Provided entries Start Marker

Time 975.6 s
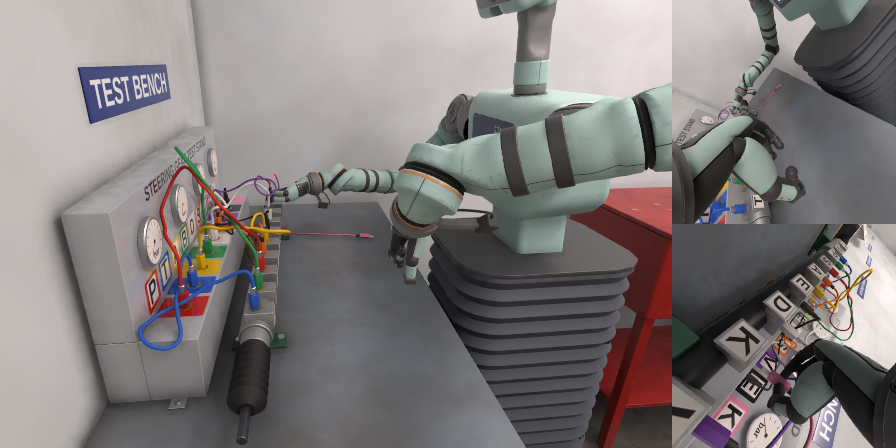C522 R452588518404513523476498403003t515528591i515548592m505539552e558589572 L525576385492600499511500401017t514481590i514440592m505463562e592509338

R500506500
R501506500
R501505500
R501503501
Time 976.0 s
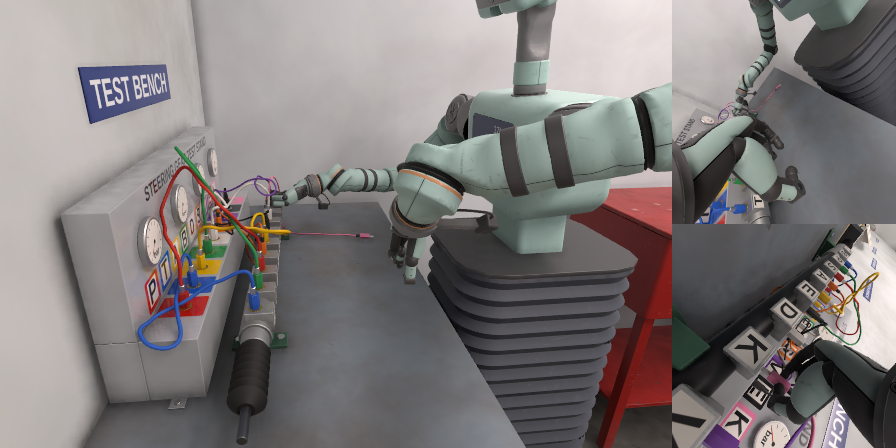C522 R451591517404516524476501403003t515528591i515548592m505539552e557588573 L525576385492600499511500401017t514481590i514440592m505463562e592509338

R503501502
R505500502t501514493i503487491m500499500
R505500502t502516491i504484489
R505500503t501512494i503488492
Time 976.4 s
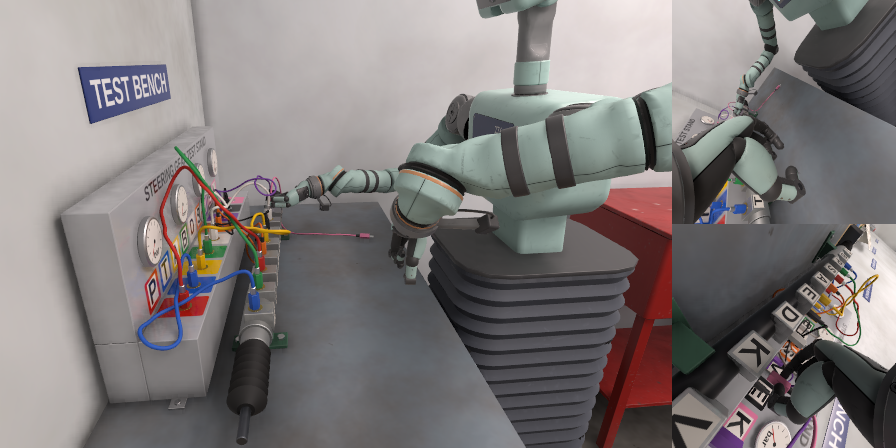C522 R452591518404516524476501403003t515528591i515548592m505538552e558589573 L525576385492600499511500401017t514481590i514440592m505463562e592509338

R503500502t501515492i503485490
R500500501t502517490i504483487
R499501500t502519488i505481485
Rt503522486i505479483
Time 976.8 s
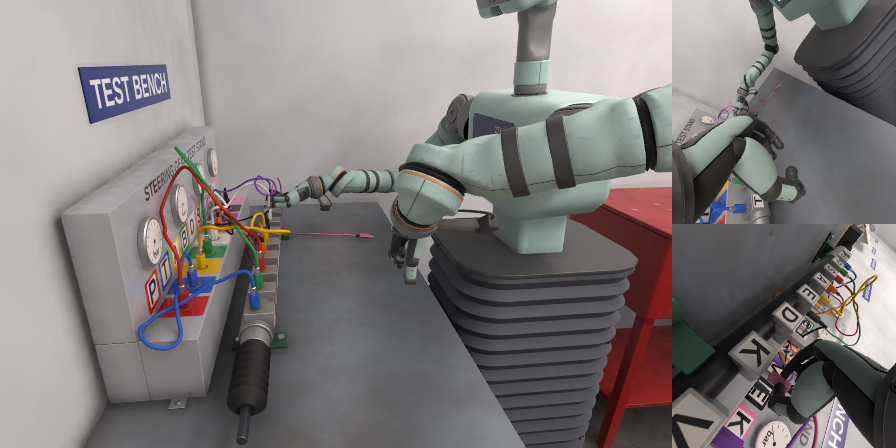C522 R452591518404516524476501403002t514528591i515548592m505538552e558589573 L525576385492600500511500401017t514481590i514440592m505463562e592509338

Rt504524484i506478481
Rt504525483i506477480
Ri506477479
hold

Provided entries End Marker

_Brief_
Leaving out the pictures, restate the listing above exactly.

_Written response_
Time 975.6 s
C522 R452588518404513523476498403003t515528591i515548592m505539552e558589572 L525576385492600499511500401017t514481590i514440592m505463562e592509338

R500506500
R501506500
R501505500
R501503501
Time 976.0 s
C522 R451591517404516524476501403003t515528591i515548592m505539552e557588573 L525576385492600499511500401017t514481590i514440592m505463562e592509338

R503501502
R505500502t501514493i503487491m500499500
R505500502t502516491i504484489
R505500503t501512494i503488492
Time 976.4 s
C522 R452591518404516524476501403003t515528591i515548592m505538552e558589573 L525576385492600499511500401017t514481590i514440592m505463562e592509338

R503500502t501515492i503485490
R500500501t502517490i504483487
R499501500t502519488i505481485
Rt503522486i505479483
Time 976.8 s
C522 R452591518404516524476501403002t514528591i515548592m505538552e558589573 L525576385492600500511500401017t514481590i514440592m505463562e592509338

Rt504524484i506478481
Rt504525483i506477480
Ri506477479
hold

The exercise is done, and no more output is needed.